Beneath that large ten by sixteen frame sat a collection of framed photographs across three separate shelves, all of them of her and Blake during their fleeting courtship and marriage. Nikki had made a hobby of amateur photography, so she took pictures of everything.

It was all there.

Their first date. Their first kiss—Erika hadn’t realized they were being scrutinized until after the fact. Their first meal with the Cantrells. The day they returned from their wedding and honeymoon. Them standing in front of their new cottage home.

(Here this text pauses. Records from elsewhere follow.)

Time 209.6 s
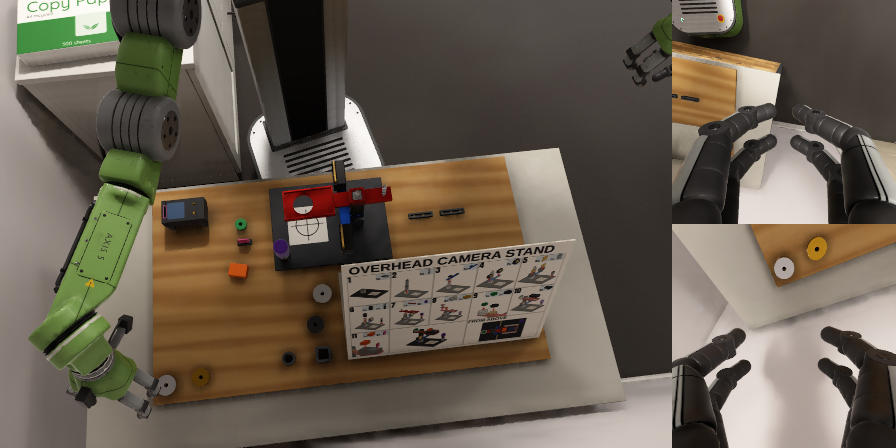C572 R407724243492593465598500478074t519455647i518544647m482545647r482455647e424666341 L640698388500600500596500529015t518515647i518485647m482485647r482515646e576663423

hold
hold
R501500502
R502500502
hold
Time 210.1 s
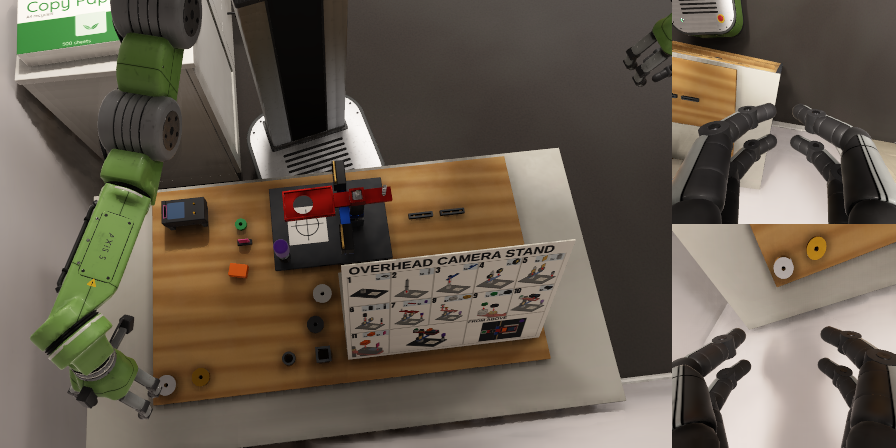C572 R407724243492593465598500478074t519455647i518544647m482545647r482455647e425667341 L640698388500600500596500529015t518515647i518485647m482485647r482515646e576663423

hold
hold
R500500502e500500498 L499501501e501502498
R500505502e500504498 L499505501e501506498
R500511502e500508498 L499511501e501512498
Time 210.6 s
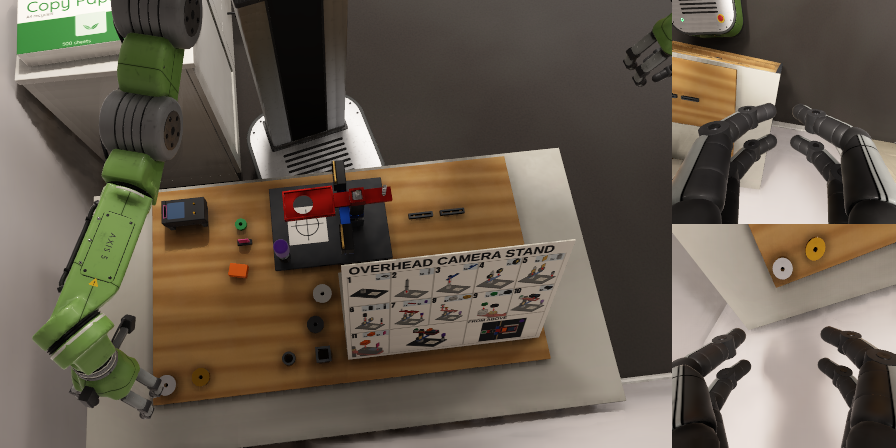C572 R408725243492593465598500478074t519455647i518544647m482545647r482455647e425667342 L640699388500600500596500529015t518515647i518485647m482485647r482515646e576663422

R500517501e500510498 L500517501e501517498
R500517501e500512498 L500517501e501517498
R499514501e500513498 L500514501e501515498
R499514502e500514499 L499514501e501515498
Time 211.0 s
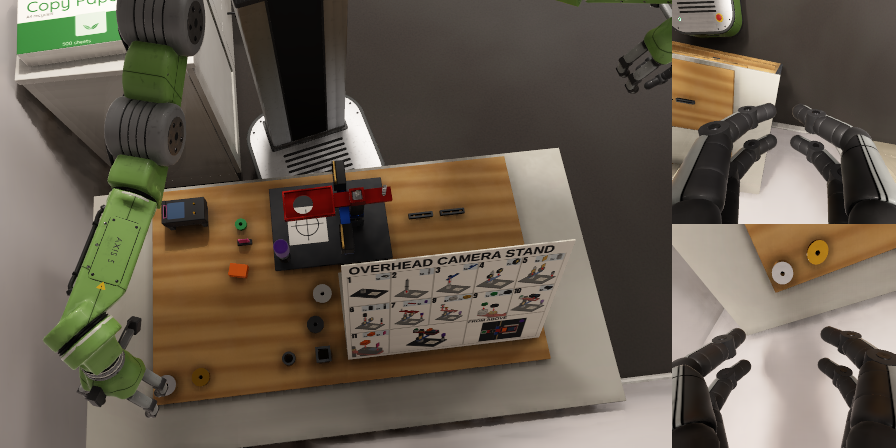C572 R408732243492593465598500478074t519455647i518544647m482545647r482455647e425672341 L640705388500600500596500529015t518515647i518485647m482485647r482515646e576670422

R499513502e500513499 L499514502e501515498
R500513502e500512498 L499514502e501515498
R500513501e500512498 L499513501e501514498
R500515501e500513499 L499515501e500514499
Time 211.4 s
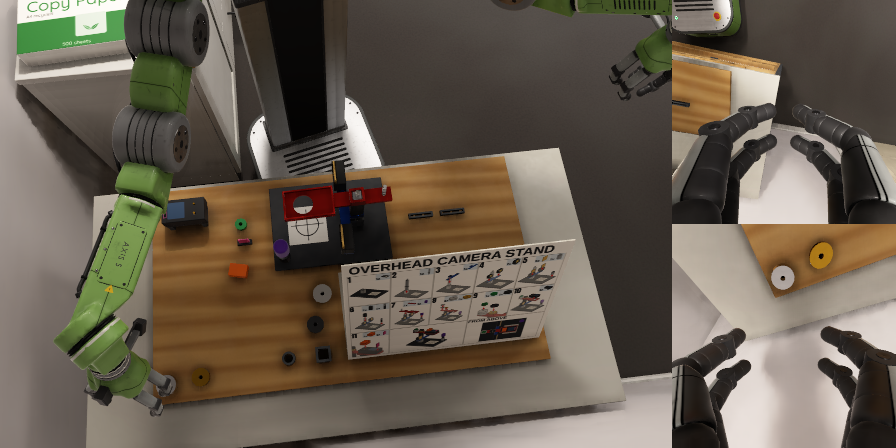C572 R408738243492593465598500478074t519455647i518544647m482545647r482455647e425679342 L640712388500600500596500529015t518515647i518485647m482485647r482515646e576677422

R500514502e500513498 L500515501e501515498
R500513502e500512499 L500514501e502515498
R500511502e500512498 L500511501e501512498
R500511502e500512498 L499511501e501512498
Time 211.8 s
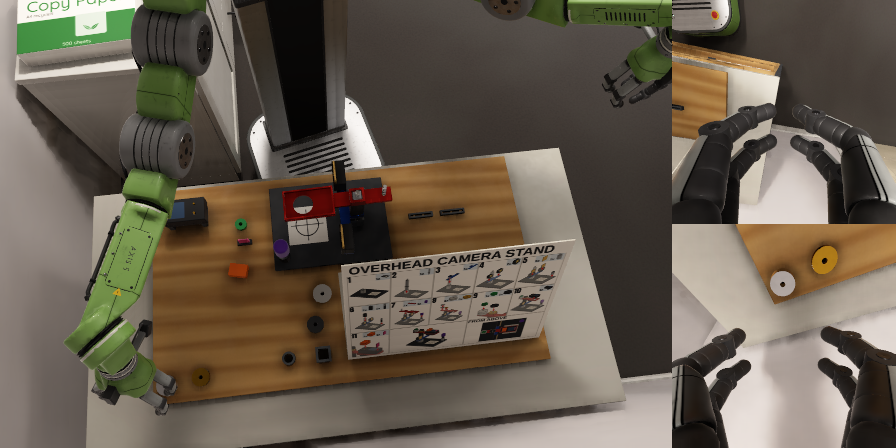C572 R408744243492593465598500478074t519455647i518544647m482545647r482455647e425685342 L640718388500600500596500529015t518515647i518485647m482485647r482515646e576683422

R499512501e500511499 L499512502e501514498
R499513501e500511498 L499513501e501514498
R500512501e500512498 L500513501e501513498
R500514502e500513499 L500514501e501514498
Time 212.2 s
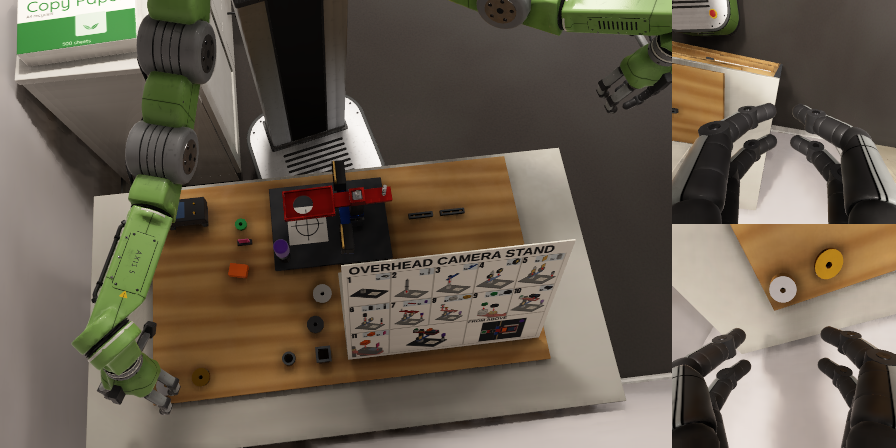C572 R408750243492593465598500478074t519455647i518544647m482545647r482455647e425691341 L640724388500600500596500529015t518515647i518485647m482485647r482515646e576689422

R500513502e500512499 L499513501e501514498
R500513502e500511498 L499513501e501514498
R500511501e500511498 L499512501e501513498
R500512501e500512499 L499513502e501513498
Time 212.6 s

Initially, Erika had been embarrassed and even intimidated by Nikki’s need to capture every moment for perpetuity’s sake, but after Blake died, she’d been grateful. At least once she’d been capable of looking at those images without sobbing. By taking all those photographs, her memories had been preserved in a way that her memory might eventually allow to fade.

She peered up at the wallpaper in this dining room kitchen combo and the little apples lined up throughout. She studied the silverware with its floral motif and the kitschy salt and peppers shakers in the shape of a squirrel and a rabbit. Even the wood smell of this room seemed to go back for years into her past.

Erika inhaled and felt soothed by the bevy of memories all these enmeshed aromas elicited. Being here with the Cantrells was like returning to a childhood bedroom and again sleeping on the same mattress. People said you couldn’t go home again, but she did it all the time. Nearly every Friday, in fact.

“Sweet girl,” Bruce addressed her, both he and his wife had referred to Erika like this since shortly after she’d commenced dating their son. “Do you remember that time we had to push Blake’s old Mustang into the driveway?”

“Sure do.”

“You two had only been married six months,” he went on even though this story had been told multiple times. Also, Erika remembered it because she’d been there. But that wasn’t about to stop Bruce. Retelling the same stories over and over was he and his wife’s forte. “It was lucky he was only a block away. We had you sit behind the steering wheel while the rest of us pushed as hard as we could.”

“And my white slacks got so filthy it ruined them,” Nikki added, just like she always did.